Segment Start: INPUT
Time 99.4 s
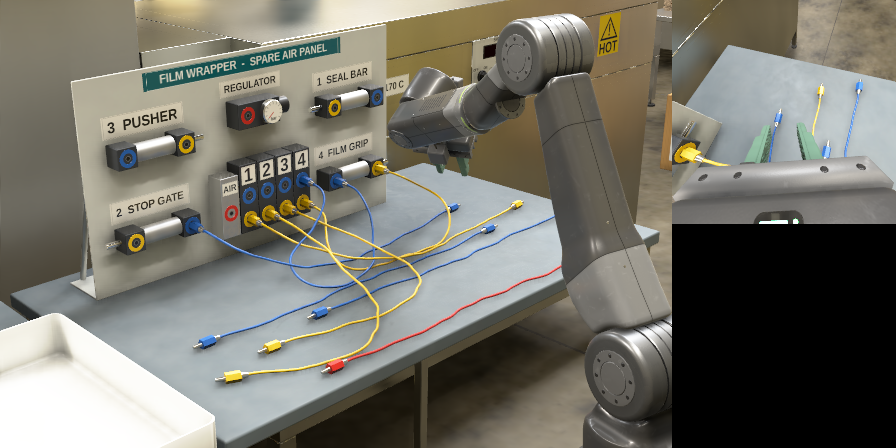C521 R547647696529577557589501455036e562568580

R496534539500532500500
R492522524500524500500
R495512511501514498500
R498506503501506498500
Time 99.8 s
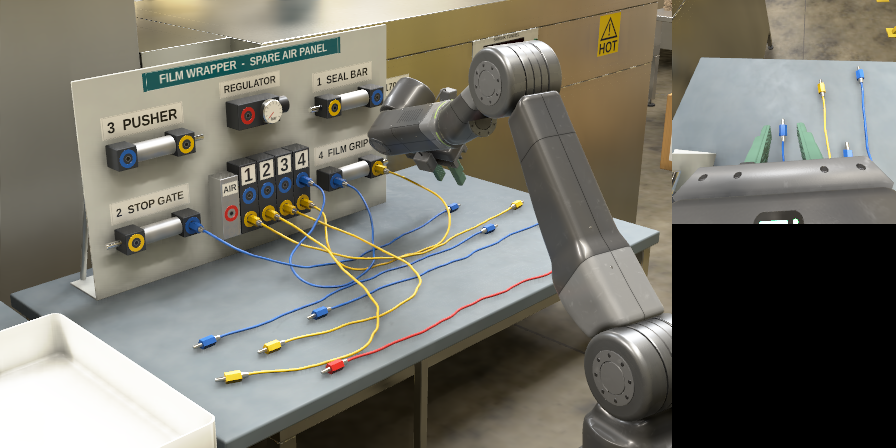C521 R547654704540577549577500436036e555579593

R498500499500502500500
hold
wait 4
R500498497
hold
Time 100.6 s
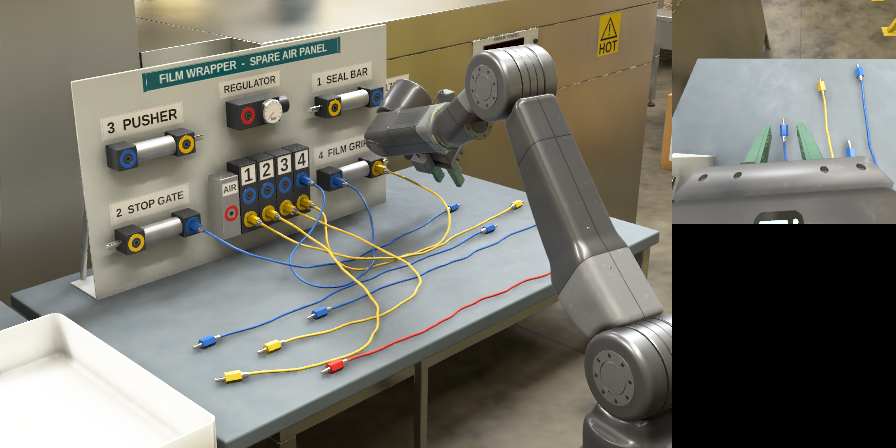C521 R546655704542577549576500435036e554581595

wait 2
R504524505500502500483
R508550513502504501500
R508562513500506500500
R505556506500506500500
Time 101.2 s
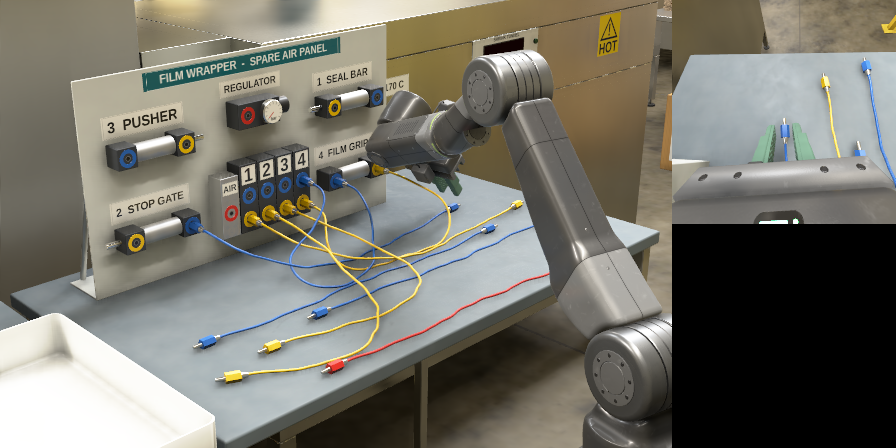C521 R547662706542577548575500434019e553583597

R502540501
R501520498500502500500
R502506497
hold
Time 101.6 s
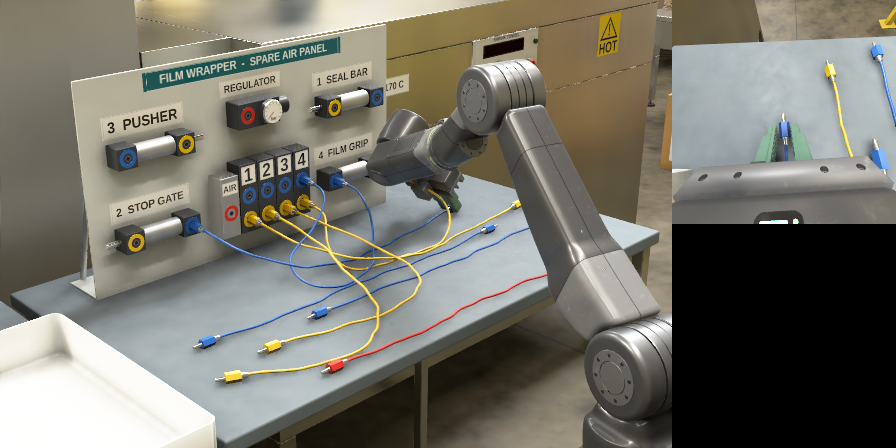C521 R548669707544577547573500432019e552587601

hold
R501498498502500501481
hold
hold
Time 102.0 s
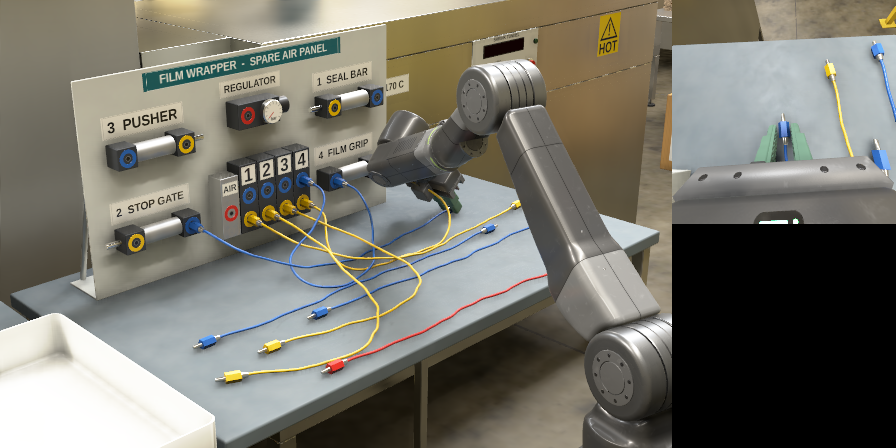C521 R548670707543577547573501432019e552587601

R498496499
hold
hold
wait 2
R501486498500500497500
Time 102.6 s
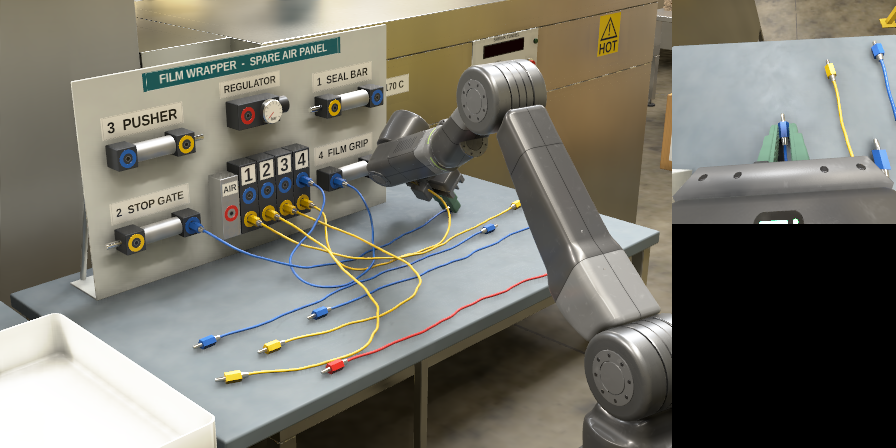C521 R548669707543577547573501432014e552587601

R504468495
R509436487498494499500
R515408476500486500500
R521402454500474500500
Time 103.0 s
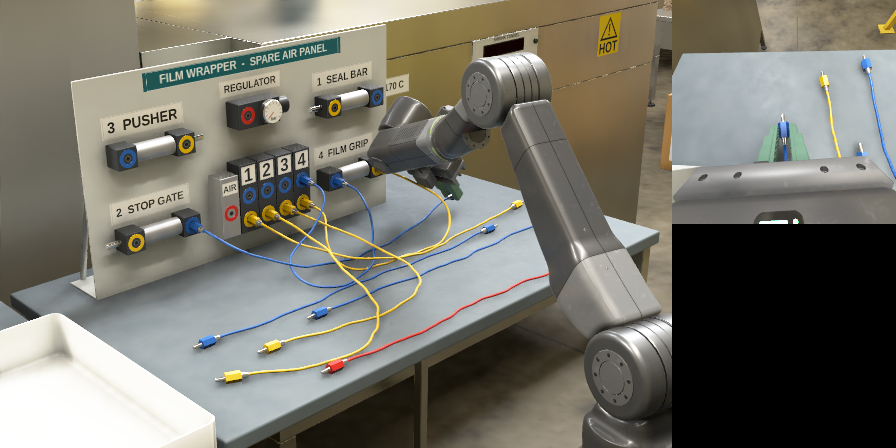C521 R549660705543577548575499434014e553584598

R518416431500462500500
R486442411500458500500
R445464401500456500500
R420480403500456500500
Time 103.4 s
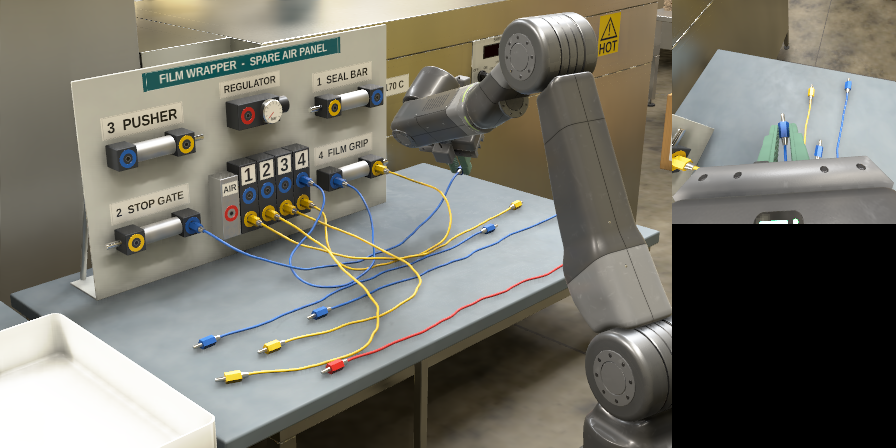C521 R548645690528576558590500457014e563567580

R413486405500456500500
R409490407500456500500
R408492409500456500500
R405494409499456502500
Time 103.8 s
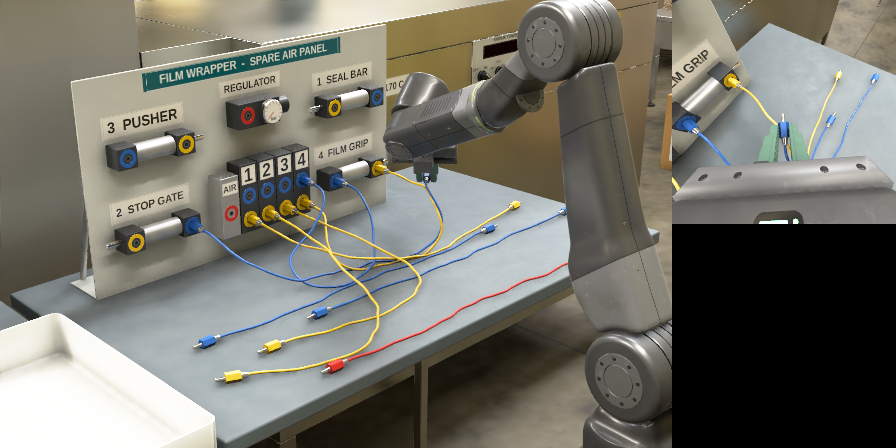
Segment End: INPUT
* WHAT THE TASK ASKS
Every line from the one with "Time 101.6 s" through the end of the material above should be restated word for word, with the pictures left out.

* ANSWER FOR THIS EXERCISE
Time 101.6 s
C521 R548669707544577547573500432019e552587601

hold
R501498498502500501481
hold
hold
Time 102.0 s
C521 R548670707543577547573501432019e552587601

R498496499
hold
hold
wait 2
R501486498500500497500
Time 102.6 s
C521 R548669707543577547573501432014e552587601

R504468495
R509436487498494499500
R515408476500486500500
R521402454500474500500
Time 103.0 s
C521 R549660705543577548575499434014e553584598

R518416431500462500500
R486442411500458500500
R445464401500456500500
R420480403500456500500
Time 103.4 s
C521 R548645690528576558590500457014e563567580

R413486405500456500500
R409490407500456500500
R408492409500456500500
R405494409499456502500
Time 103.8 s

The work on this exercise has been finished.